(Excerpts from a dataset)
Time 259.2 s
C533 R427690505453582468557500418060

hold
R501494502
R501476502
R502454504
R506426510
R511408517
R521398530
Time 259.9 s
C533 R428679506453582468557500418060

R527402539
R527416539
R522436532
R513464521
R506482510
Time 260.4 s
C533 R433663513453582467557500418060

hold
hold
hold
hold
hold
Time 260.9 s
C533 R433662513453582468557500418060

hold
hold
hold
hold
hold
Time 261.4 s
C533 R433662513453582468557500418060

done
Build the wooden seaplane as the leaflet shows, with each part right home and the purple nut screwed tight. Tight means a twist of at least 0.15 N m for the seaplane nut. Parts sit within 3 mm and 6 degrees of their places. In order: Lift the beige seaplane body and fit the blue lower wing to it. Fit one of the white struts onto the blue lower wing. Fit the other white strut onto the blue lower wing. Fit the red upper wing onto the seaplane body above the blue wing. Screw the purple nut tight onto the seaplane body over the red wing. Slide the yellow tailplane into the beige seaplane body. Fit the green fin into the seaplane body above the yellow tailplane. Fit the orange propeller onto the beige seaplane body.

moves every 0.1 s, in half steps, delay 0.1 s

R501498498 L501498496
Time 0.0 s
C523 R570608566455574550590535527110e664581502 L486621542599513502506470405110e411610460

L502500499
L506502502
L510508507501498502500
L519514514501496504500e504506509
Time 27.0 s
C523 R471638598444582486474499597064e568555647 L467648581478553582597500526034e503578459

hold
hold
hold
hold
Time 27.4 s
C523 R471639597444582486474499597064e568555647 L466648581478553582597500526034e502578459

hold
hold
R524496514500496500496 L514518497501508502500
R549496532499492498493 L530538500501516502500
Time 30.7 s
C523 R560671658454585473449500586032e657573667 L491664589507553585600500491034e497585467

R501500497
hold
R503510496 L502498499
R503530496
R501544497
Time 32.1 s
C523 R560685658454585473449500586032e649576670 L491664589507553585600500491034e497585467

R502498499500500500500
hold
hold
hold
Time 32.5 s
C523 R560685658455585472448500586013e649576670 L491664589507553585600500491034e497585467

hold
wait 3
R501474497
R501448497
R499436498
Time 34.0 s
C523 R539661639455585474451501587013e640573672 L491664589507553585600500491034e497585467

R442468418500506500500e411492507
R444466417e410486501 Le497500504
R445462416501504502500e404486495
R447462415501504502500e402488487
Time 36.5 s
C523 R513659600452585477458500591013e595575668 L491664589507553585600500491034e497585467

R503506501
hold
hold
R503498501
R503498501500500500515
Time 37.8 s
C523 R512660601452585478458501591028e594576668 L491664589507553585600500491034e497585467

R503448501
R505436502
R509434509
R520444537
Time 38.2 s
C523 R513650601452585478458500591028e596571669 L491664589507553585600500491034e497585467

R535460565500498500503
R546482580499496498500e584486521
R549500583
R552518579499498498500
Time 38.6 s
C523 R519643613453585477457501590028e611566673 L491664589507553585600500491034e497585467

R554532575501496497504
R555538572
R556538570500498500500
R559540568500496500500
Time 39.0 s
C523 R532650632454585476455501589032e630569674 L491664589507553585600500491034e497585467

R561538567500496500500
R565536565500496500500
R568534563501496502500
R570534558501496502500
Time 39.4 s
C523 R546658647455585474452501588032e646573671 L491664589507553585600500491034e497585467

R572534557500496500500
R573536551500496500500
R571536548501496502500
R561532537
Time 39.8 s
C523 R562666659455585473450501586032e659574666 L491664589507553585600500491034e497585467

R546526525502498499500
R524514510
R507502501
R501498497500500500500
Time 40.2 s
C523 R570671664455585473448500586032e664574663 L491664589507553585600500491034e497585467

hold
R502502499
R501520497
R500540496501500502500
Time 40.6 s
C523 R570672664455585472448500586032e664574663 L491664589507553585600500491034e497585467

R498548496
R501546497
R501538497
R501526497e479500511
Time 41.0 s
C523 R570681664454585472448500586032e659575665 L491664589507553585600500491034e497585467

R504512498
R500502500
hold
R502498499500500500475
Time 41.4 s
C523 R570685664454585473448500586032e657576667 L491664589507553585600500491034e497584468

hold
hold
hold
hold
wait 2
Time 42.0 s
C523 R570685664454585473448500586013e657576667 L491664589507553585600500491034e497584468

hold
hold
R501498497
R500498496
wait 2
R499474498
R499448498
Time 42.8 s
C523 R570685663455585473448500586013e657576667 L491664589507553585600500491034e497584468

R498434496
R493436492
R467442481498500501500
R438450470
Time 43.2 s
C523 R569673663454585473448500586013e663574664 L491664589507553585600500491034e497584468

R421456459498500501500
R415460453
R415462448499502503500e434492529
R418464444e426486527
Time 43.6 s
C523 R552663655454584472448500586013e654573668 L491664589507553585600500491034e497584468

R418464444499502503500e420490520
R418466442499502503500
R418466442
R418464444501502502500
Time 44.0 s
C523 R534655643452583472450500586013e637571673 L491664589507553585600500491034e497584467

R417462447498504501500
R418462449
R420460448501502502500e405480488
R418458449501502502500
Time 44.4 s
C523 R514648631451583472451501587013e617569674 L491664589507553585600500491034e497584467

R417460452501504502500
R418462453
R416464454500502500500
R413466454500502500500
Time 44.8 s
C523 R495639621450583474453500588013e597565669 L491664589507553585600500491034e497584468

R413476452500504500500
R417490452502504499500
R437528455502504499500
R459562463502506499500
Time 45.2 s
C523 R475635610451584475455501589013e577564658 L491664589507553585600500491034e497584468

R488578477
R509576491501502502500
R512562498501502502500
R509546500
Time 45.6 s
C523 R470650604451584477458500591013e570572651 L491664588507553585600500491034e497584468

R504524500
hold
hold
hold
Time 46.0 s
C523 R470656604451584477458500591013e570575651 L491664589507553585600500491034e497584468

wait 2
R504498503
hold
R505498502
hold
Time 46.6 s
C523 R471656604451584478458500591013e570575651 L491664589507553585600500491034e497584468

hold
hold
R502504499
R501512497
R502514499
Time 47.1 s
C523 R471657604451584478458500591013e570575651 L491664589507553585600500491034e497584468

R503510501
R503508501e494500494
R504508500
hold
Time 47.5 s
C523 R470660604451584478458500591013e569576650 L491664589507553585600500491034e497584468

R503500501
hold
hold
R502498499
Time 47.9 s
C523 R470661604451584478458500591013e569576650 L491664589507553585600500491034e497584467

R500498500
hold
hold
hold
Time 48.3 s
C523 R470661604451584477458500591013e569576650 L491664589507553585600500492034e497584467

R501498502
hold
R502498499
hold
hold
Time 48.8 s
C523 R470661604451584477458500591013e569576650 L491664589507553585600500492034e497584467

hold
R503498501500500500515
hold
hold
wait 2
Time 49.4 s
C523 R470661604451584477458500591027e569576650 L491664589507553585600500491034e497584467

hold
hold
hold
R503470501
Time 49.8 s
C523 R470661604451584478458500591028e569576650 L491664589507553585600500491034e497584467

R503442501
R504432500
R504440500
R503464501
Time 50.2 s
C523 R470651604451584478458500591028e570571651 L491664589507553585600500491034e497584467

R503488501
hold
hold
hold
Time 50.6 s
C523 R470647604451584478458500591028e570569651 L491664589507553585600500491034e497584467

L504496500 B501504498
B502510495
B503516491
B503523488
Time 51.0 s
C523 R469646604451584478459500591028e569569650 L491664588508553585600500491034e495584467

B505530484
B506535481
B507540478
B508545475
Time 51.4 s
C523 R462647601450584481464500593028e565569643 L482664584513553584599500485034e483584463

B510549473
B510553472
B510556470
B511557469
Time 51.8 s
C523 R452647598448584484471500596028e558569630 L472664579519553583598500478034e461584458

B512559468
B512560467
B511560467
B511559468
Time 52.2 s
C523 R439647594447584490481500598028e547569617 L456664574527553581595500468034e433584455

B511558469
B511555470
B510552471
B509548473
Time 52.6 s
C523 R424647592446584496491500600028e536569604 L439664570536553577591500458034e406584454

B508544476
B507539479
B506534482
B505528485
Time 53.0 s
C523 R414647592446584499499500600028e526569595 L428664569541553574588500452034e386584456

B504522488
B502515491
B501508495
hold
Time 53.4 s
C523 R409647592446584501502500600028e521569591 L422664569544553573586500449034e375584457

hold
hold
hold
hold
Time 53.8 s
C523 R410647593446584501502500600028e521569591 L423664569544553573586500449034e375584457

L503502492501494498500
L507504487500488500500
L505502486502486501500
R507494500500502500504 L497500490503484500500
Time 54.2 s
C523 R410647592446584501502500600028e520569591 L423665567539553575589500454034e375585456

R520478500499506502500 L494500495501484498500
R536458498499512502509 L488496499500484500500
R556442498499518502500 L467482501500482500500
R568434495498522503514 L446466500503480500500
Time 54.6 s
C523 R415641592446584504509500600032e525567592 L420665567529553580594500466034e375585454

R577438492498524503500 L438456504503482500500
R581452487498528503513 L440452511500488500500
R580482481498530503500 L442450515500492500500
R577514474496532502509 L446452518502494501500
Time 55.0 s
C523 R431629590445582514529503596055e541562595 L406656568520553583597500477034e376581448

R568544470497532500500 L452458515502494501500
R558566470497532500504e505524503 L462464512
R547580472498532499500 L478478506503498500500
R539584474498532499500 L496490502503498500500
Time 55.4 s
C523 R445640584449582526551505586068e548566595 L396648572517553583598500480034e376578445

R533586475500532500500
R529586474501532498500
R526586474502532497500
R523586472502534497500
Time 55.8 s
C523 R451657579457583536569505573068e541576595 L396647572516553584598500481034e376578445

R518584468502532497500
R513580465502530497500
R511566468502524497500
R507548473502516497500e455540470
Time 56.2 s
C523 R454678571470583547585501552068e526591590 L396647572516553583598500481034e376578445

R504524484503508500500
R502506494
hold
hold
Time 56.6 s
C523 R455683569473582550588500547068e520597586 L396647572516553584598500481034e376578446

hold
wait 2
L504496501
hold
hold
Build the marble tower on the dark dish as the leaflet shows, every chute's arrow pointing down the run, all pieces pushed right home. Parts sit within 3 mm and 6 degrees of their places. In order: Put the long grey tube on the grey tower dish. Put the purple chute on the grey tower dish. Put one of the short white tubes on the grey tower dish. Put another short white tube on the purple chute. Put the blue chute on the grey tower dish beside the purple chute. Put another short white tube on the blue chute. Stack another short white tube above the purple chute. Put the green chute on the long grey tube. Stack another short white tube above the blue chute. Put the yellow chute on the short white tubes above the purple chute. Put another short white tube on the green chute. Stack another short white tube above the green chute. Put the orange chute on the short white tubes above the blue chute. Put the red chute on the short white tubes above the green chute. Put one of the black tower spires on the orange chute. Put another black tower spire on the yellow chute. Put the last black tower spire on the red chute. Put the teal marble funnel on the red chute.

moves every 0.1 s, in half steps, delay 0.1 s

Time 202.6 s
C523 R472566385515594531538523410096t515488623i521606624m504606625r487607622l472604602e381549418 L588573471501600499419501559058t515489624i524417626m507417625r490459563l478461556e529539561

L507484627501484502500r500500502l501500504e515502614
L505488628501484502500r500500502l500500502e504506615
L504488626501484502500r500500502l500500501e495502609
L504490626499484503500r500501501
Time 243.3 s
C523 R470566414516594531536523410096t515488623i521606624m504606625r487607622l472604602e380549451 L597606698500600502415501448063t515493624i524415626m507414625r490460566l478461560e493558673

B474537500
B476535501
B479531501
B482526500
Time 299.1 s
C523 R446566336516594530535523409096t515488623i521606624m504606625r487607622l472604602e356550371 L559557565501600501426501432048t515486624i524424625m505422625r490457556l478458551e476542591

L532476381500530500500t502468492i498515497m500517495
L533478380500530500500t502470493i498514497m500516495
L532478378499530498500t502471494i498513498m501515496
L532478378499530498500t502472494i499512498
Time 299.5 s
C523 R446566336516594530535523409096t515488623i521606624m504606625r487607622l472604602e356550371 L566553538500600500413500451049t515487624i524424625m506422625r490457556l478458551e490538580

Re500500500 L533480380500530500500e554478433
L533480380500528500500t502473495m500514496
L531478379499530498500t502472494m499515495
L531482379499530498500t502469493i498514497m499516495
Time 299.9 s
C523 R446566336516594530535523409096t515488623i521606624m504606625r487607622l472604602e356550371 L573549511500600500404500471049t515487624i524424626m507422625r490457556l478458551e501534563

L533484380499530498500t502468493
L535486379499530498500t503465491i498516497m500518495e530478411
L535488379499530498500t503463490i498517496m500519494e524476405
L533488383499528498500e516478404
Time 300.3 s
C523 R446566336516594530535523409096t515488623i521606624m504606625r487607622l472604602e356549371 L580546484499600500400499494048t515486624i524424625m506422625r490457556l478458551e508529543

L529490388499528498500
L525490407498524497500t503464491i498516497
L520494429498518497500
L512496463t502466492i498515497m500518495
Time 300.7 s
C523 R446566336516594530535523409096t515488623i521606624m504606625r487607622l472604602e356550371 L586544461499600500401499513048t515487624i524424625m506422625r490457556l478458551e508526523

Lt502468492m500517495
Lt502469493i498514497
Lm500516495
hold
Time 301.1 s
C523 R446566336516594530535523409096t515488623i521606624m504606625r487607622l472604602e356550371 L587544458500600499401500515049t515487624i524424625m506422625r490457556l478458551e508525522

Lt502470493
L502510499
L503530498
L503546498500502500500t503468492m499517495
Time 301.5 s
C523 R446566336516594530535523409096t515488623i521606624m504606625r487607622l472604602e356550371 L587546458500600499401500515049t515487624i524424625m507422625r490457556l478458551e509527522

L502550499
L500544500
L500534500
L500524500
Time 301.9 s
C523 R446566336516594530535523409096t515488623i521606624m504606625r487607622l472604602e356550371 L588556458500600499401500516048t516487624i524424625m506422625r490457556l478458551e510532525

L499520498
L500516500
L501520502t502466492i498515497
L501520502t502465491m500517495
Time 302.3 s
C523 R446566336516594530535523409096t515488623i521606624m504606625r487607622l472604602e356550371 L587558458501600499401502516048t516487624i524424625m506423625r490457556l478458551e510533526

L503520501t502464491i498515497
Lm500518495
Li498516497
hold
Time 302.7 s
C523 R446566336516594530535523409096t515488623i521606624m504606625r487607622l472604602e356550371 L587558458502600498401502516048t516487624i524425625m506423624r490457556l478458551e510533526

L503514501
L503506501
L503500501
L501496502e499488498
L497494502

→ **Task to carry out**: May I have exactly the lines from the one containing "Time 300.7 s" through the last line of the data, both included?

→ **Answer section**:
Time 300.7 s
C523 R446566336516594530535523409096t515488623i521606624m504606625r487607622l472604602e356550371 L586544461499600500401499513048t515487624i524424625m506422625r490457556l478458551e508526523

Lt502468492m500517495
Lt502469493i498514497
Lm500516495
hold
Time 301.1 s
C523 R446566336516594530535523409096t515488623i521606624m504606625r487607622l472604602e356550371 L587544458500600499401500515049t515487624i524424625m506422625r490457556l478458551e508525522

Lt502470493
L502510499
L503530498
L503546498500502500500t503468492m499517495
Time 301.5 s
C523 R446566336516594530535523409096t515488623i521606624m504606625r487607622l472604602e356550371 L587546458500600499401500515049t515487624i524424625m507422625r490457556l478458551e509527522

L502550499
L500544500
L500534500
L500524500
Time 301.9 s
C523 R446566336516594530535523409096t515488623i521606624m504606625r487607622l472604602e356550371 L588556458500600499401500516048t516487624i524424625m506422625r490457556l478458551e510532525

L499520498
L500516500
L501520502t502466492i498515497
L501520502t502465491m500517495
Time 302.3 s
C523 R446566336516594530535523409096t515488623i521606624m504606625r487607622l472604602e356550371 L587558458501600499401502516048t516487624i524424625m506423625r490457556l478458551e510533526

L503520501t502464491i498515497
Lm500518495
Li498516497
hold
Time 302.7 s
C523 R446566336516594530535523409096t515488623i521606624m504606625r487607622l472604602e356550371 L587558458502600498401502516048t516487624i524425625m506423624r490457556l478458551e510533526

L503514501
L503506501
L503500501
L501496502e499488498
L497494502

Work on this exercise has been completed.